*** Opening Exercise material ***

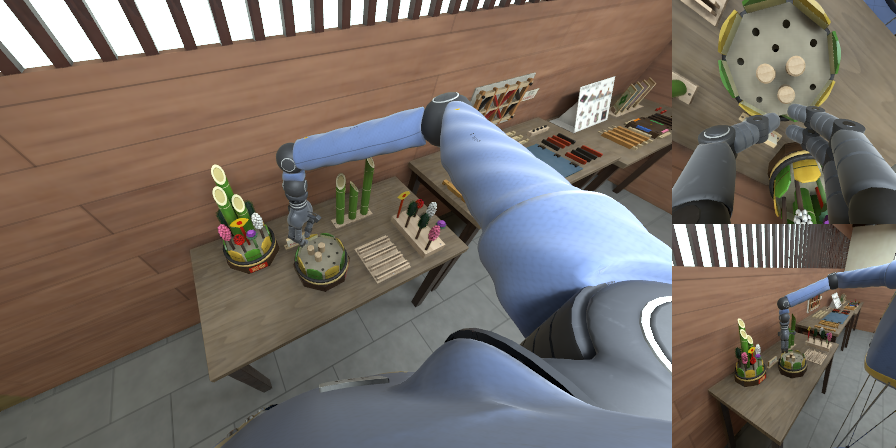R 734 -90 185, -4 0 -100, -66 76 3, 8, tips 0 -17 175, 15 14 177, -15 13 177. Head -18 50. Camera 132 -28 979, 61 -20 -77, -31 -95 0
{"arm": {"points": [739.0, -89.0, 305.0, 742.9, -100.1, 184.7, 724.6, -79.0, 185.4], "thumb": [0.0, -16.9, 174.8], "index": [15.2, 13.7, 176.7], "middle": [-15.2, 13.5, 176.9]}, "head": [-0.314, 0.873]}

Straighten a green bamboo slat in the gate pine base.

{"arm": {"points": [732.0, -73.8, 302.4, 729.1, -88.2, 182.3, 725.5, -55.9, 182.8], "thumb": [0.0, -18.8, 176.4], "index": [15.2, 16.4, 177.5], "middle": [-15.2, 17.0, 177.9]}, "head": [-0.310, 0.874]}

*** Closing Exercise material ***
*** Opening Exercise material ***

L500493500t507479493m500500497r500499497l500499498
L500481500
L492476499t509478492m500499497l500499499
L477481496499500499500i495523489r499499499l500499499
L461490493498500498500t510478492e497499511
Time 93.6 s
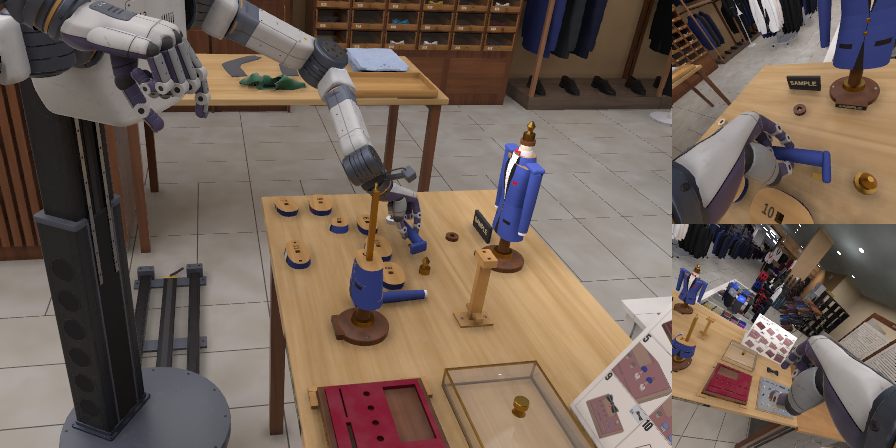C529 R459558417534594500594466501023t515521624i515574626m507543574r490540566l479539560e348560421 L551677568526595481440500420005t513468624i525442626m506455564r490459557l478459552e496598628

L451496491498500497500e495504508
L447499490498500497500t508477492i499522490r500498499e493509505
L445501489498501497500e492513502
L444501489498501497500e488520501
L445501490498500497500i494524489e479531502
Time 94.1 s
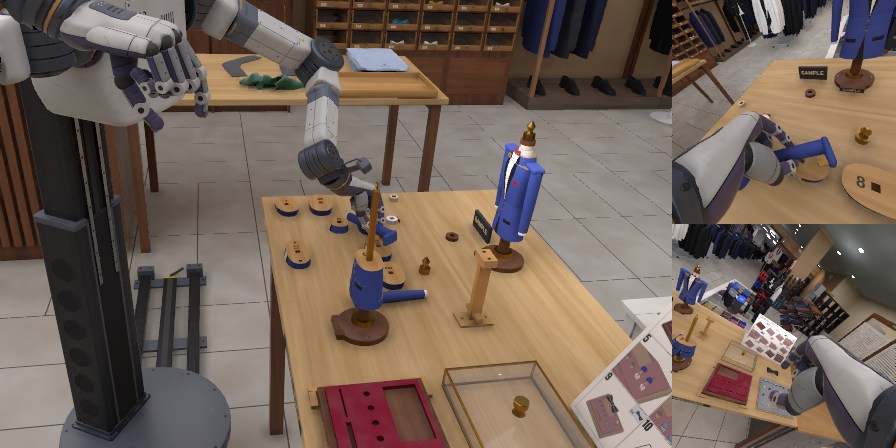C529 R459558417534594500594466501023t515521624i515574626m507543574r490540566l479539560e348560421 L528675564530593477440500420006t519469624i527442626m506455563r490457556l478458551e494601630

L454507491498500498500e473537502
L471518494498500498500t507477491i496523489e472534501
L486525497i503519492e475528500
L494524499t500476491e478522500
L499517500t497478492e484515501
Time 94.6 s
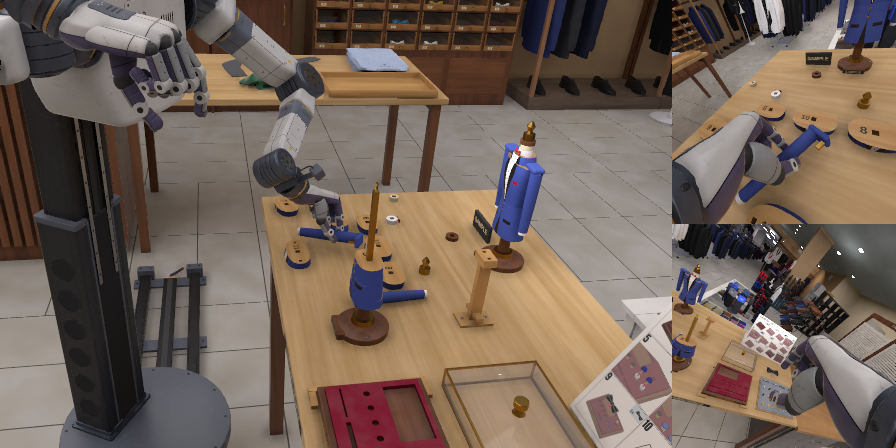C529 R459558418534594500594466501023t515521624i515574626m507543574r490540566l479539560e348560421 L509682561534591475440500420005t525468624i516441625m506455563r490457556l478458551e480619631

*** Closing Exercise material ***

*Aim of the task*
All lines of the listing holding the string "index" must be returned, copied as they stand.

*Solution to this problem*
{"arm": {"points": [739.0, -89.0, 305.0, 742.9, -100.1, 184.7, 724.6, -79.0, 185.4], "thumb": [0.0, -16.9, 174.8], "index": [15.2, 13.7, 176.7], "middle": [-15.2, 13.5, 176.9]}, "head": [-0.314, 0.873]}
{"arm": {"points": [732.0, -73.8, 302.4, 729.1, -88.2, 182.3, 725.5, -55.9, 182.8], "thumb": [0.0, -18.8, 176.4], "index": [15.2, 16.4, 177.5], "middle": [-15.2, 17.0, 177.9]}, "head": [-0.310, 0.874]}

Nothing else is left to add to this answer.